Les paroissiens se sont rassemblés samedi à l’église Saint-Pierre, à Shawinigan, pour une dernière messe.

Des paroissiens refusent de baisser les bras

Shawinigan — À l’issue de la dernière messe célébrée à l’église Saint-Pierre, de Shawinigan, samedi, les émotions étaient vives chez les paroissiens qui ont grandi à l’ombre de son clocher. Si plusieurs semblent résignés à perdre leur lieu de culte, d’autres ne s’avouent pas encore vaincus et espèrent toujours trouver un moyen pour que l’édifice conserve sa vocation religieuse.
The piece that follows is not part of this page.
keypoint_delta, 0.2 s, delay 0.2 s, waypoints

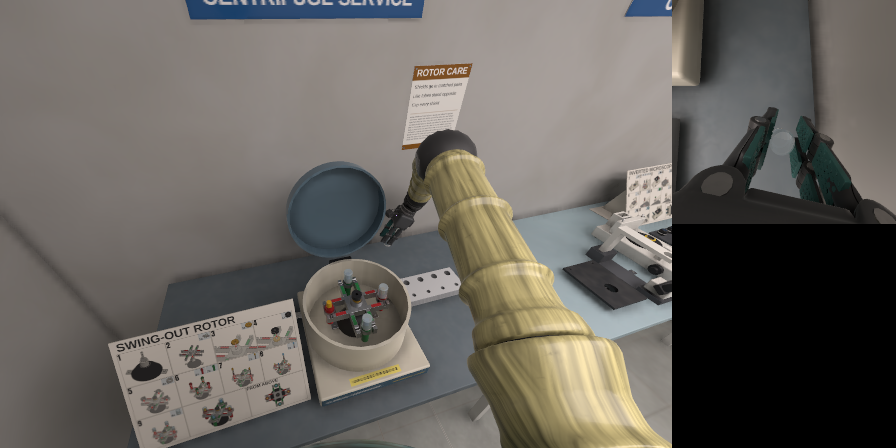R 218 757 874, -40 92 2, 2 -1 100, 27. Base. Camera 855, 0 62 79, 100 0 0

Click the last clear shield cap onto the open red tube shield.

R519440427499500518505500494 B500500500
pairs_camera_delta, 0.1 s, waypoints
Sylvain Houle, organiste à l’église Saint-Pierre, soutient qu’un promoteur a fait une proposition de projet qui permettrait de garder l’église ouverte et ce, à coût nul pour la Fabrique Sainte-Marguerite d’Youville. «J’ai trouvé un promoteur qui voudrait mettre possiblement des colombariums, ça permettrait de garder l’ouvroir Saint-Pierre, qui amène un revenu de 18 000 $ par année. On garderait l’église et on pourrait célébrer des funérailles, des baptêmes et des mariages, ce qui amènerait d’autres revenus. Ce serait à coût nul», soutient-il.
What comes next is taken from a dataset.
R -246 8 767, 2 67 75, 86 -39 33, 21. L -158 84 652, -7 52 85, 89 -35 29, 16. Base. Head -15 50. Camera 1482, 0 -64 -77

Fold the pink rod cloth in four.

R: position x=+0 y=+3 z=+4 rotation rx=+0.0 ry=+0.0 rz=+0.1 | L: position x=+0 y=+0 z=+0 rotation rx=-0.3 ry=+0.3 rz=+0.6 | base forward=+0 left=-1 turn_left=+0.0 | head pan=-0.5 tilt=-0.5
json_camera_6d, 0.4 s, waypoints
L’organiste estime également que les coûts de réfection de l’église avancés par la fabrique, soit 2 millions $, sont exagérés. Il croit que les revenus qu’amènerait le projet qu’il soutient permettraient de couvrir les frais annuels de fonctionnement de l’édifice, 40 000$. Toujours selon M. Houle, le conseil de la fabrique ferait preuve de peu d’ouverture.
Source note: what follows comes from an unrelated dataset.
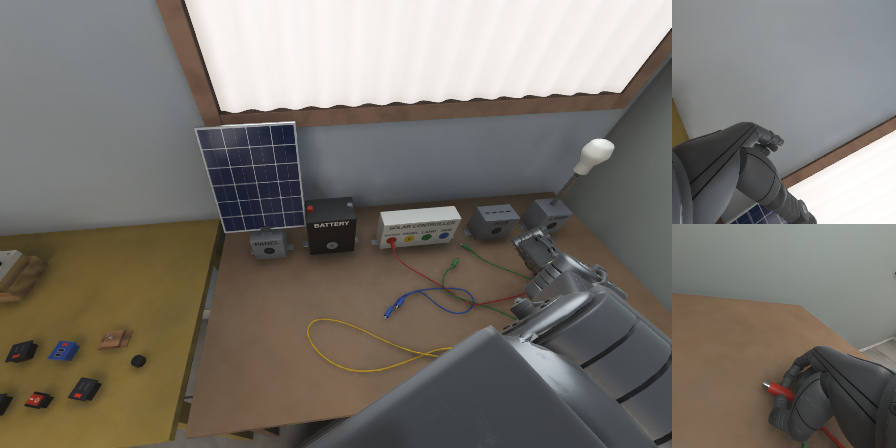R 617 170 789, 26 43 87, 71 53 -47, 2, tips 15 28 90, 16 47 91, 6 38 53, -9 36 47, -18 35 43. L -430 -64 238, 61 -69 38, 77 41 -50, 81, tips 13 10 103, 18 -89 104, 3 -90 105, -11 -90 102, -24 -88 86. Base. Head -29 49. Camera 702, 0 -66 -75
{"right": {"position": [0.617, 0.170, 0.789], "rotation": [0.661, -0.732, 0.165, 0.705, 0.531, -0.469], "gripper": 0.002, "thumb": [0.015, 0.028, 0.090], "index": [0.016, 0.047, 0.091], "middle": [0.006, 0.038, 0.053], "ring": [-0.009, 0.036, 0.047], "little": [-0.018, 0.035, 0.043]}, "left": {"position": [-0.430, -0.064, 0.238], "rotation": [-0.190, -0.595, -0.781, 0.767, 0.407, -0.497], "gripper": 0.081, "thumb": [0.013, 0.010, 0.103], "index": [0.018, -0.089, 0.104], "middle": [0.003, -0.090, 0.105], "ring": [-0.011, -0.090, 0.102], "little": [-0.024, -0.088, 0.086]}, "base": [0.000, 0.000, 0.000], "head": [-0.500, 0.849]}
«Cette semaine, j’ai dû appeler l’évêché de Trois-Rivières, car ce n’est pas normal qu’on ne puisse pas parler au conseil de fabrique pour expliquer le projet, déplore-t-il. On est obligé de passer par des intermédiaires, comme le curé ou le coordonnateur de la fabrique, qui leur transmettent cette offre, mais on se rend compte qu’ils ne la comprennent pas. Ça ne coûterait rien!»

Une rencontre doit avoir lieu lundi pour tenter une fois de plus de faire aller le projet de colombariums de l’avant. De plus, M. Houle a fait circuler une pétition au cours des deux dernières semaines, pour tenter d’empêcher la fermeture de l’église. Il affirme avoir recueilli 600 noms.

Il a été impossible de rejoindre le conseil de fabrique de la paroisse Sainte-Marguerite d’Youville, ni le diocèse de Trois-Rivières, dimanche.

Rappelons qu’en août dernier, une nouvelle tuile est tombée sur la tête du conseil de la fabrique et des paroissiens, lorsqu’un dégât d’eau a fait d’importants et coûteux dommages au presbytère.

Une dernière messe chargée d’émotions

À la sortie de la messe de samedi, les coeurs étaient gros. «Je trouve ça ben de valeur, de perdre une si belle église comme ça», dit James McCulloch, la voix tremblante.

Plusieurs paroissiens semblent toutefois s’être résignés à la fermeture du lieu de culte où plusieurs ont reçu tous leurs sacrements, de leur baptême à leur mariage. «Je suis née ici, j’ai été baptisée ici, j’ai eu ma première communion; j’ai tout fait ici. Ça me fait de la peine que l’église ferme, mais qu’est-ce que vous voulez, le monde ne vient plus à la messe», souligne Adèle Sauvageau.

Car pour plusieurs, le problème est la désertion des églises catholiques au Québec, phénomène auquel Shawinigan n’échappe pas. Selon des paroissiens, l’église qui accueillait autrefois jusqu’à 600 personnes peinait à a réunir 50 depuis déjà plusieurs années. «Si notre église était toujours pleine, peut-être qu’on aurait pu la réparer et l’entretenir, avance l’abbé Dany Dubois, qui a officié à la messe de samedi. Mais quand il y a très peu de personnes qui collaborent, on n’y arrive pas.»